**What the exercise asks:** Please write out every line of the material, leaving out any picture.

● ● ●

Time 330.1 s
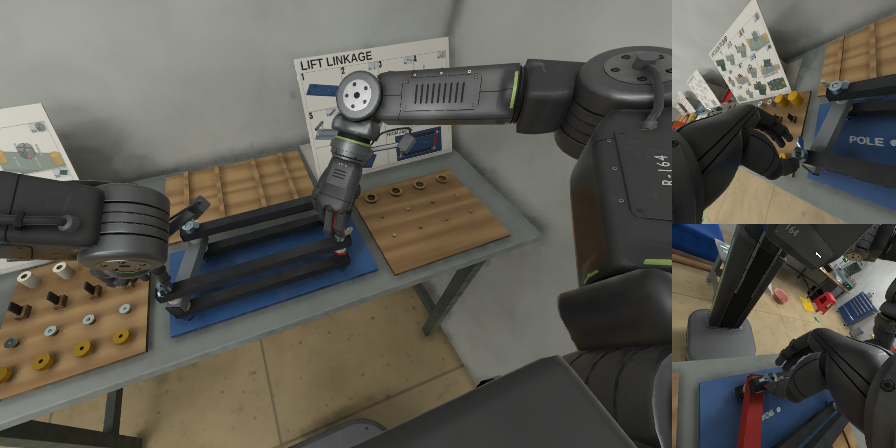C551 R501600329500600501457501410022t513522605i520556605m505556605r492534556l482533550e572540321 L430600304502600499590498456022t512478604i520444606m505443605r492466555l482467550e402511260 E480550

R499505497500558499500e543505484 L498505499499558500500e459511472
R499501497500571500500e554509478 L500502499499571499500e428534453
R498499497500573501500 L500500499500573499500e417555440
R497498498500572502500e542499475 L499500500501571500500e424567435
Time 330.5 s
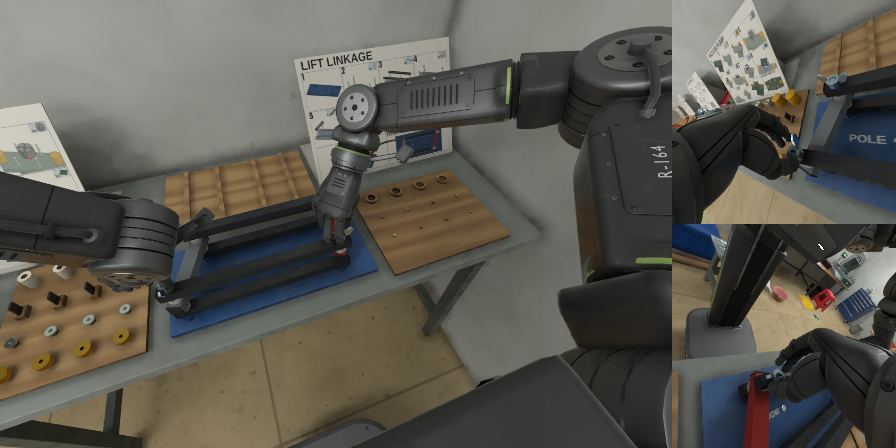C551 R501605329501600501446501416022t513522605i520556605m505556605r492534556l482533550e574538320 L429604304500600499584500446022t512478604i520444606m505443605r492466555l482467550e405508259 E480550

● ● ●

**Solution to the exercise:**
Time 330.1 s
C551 R501600329500600501457501410022t513522605i520556605m505556605r492534556l482533550e572540321 L430600304502600499590498456022t512478604i520444606m505443605r492466555l482467550e402511260 E480550

R499505497500558499500e543505484 L498505499499558500500e459511472
R499501497500571500500e554509478 L500502499499571499500e428534453
R498499497500573501500 L500500499500573499500e417555440
R497498498500572502500e542499475 L499500500501571500500e424567435
Time 330.5 s
C551 R501605329501600501446501416022t513522605i520556605m505556605r492534556l482533550e574538320 L429604304500600499584500446022t512478604i520444606m505443605r492466555l482467550e405508259 E480550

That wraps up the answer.